Он вскочил, словно получил пощечину.

- Я любил лишь твой образ, юный и притягательный. Ты, ты, хоть видела сейчас… - и тут же замолчал, не желая ей грубить.

- А я уже понадеялась. Подумала, что и правда твоя муза. И что могу снова помочь тебе писать, - тоже вскочив, она схватила его за руку. – Я думала, что ты все еще любишь меня.

- Я, может, никогда тебя и не любил. Слышишь? – прокричал он, выдергивая свою руку. - И никогда не полюблю. О чем ты? Помочь мне?! Я вообще уже жалею, что мы с тобой повстречались. Ты все испортила!

- Что-о испортила? – дрогнувшим голосом спросила она.

- Весь образ. Ты осквернила его, обезобразила.

- Знаешь что... – выдохнула она. - В таком случае и мне не нужна твоя бестолковая писанина.

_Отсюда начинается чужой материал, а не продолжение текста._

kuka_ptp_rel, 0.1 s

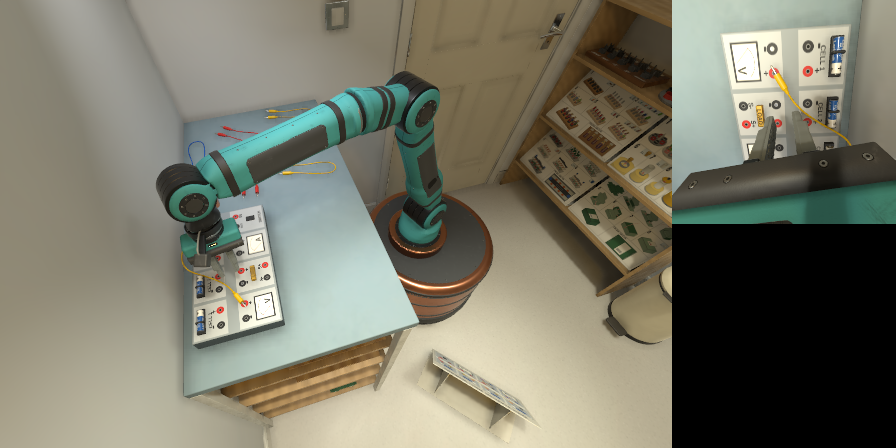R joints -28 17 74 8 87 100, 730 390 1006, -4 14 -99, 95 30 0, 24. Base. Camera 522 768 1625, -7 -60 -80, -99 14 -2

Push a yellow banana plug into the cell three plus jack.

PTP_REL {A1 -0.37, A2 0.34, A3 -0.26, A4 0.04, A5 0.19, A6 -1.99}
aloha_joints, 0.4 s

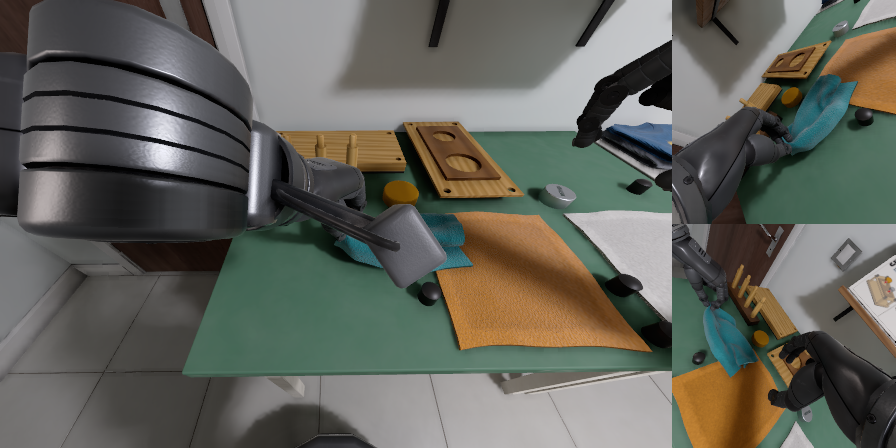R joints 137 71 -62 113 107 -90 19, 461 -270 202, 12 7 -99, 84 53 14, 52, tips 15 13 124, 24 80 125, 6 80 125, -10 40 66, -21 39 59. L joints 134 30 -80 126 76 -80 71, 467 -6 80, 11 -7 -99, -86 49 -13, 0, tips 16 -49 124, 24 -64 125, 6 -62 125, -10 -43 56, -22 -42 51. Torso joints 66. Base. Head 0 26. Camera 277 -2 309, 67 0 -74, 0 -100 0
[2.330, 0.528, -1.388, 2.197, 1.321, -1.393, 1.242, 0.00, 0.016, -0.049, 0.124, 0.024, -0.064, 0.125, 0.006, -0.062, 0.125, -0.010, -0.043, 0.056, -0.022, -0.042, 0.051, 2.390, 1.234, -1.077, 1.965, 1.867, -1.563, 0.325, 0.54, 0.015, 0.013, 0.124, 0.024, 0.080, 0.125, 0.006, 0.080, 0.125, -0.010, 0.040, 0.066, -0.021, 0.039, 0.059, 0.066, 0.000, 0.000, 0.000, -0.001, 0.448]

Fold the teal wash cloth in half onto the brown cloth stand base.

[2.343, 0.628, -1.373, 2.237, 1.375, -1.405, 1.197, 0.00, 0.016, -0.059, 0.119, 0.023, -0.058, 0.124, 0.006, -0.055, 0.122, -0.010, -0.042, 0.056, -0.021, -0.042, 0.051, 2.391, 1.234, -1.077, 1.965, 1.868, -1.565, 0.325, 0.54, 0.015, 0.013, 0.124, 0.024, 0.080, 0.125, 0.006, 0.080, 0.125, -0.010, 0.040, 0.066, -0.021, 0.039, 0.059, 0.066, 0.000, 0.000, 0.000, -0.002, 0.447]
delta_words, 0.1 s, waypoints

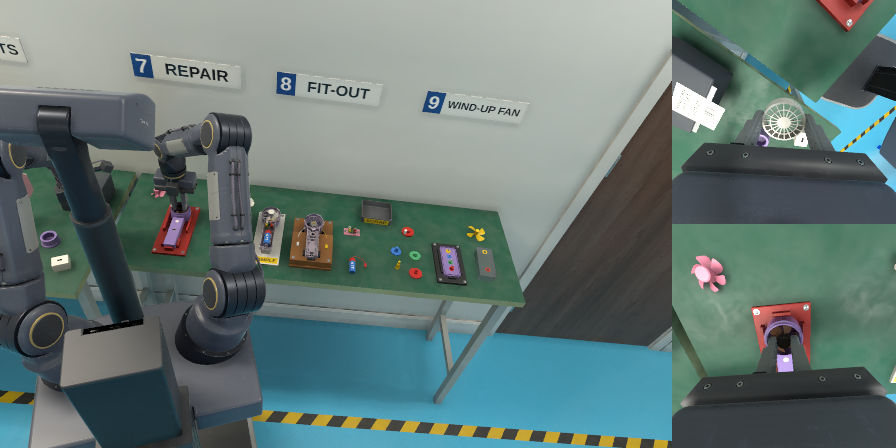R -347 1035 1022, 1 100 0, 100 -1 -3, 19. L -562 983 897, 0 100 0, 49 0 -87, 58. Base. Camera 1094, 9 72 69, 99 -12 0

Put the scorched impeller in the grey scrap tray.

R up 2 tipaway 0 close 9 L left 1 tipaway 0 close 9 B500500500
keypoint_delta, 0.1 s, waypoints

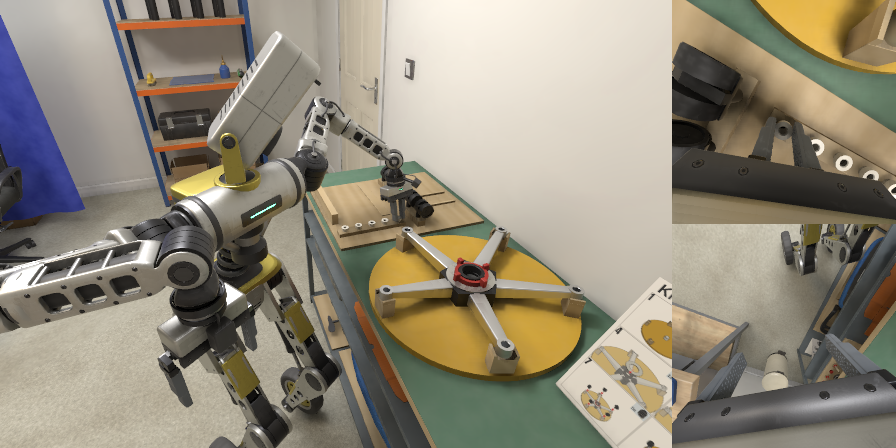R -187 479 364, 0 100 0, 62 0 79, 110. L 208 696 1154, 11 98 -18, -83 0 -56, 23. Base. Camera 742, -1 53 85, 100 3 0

Она бросила сборник стихов на лавочку.

- Как ты там говорил? От запаха твоих волос душистых, словно листья мяты? Казанова, тоже мне нашелся! Оратор, Балафон! Всегда знала, что все писатели немного того.

Потом открыв объёмную сумку, достала пучок мяты, зашвырнула его в сторону и поспешила первой уйти.

А он уже проговаривал про себя первые строки к новому драматичному произведению...

 

18.06.2016г. (в ред. от 12.11.2018г)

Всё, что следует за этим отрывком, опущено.